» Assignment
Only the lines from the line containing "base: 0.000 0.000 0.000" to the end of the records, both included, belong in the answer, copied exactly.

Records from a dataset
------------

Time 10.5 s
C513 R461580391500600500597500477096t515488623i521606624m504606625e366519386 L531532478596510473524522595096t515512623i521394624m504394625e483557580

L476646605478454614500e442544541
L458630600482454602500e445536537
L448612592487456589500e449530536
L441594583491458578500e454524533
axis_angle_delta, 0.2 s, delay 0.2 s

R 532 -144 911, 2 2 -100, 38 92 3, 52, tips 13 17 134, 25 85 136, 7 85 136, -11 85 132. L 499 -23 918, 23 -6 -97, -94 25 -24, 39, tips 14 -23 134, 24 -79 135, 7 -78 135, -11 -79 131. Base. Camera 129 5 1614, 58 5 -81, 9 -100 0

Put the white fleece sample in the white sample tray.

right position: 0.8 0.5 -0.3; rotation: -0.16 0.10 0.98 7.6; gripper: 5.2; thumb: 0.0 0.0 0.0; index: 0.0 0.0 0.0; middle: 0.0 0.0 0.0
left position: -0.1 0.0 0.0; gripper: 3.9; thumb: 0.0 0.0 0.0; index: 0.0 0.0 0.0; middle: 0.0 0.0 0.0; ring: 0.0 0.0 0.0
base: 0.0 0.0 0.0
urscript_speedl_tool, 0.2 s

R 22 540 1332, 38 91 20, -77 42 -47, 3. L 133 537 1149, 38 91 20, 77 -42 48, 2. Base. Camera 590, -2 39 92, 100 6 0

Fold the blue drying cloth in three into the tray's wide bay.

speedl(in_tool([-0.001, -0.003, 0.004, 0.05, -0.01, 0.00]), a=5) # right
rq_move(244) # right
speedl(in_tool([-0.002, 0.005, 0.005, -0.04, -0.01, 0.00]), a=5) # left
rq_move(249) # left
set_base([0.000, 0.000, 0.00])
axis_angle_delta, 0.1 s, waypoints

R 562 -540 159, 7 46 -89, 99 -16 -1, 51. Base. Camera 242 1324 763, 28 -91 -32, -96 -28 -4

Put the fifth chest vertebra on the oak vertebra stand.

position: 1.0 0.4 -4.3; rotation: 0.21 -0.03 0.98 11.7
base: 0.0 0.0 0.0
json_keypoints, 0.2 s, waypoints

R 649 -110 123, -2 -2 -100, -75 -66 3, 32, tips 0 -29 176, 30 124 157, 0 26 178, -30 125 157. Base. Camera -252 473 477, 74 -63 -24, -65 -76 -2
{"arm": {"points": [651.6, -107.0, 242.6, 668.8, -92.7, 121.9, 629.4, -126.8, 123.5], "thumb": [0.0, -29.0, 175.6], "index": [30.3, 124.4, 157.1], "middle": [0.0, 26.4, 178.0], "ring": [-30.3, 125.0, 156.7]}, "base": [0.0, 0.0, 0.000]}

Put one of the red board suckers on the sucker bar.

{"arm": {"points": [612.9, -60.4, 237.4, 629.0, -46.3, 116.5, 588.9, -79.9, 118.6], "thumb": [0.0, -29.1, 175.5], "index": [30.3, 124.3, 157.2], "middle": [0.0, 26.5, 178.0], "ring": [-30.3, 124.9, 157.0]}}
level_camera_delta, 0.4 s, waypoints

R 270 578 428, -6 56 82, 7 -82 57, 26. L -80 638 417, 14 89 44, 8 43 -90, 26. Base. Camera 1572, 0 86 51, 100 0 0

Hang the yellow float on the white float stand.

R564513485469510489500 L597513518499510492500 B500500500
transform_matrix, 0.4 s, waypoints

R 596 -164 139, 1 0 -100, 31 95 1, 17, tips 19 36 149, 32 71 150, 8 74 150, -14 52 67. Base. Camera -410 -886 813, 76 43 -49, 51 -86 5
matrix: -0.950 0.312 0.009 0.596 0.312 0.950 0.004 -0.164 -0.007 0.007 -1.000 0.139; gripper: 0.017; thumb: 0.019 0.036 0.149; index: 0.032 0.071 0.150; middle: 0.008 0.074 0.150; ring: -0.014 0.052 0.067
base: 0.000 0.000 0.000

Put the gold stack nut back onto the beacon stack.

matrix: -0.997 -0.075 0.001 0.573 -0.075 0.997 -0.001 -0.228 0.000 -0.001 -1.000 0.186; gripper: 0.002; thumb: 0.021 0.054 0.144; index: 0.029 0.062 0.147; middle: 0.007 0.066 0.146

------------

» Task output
base: 0.000 0.000 0.000

Put the gold stack nut back onto the beacon stack.

matrix: -0.997 -0.075 0.001 0.573 -0.075 0.997 -0.001 -0.228 0.000 -0.001 -1.000 0.186; gripper: 0.002; thumb: 0.021 0.054 0.144; index: 0.029 0.062 0.147; middle: 0.007 0.066 0.146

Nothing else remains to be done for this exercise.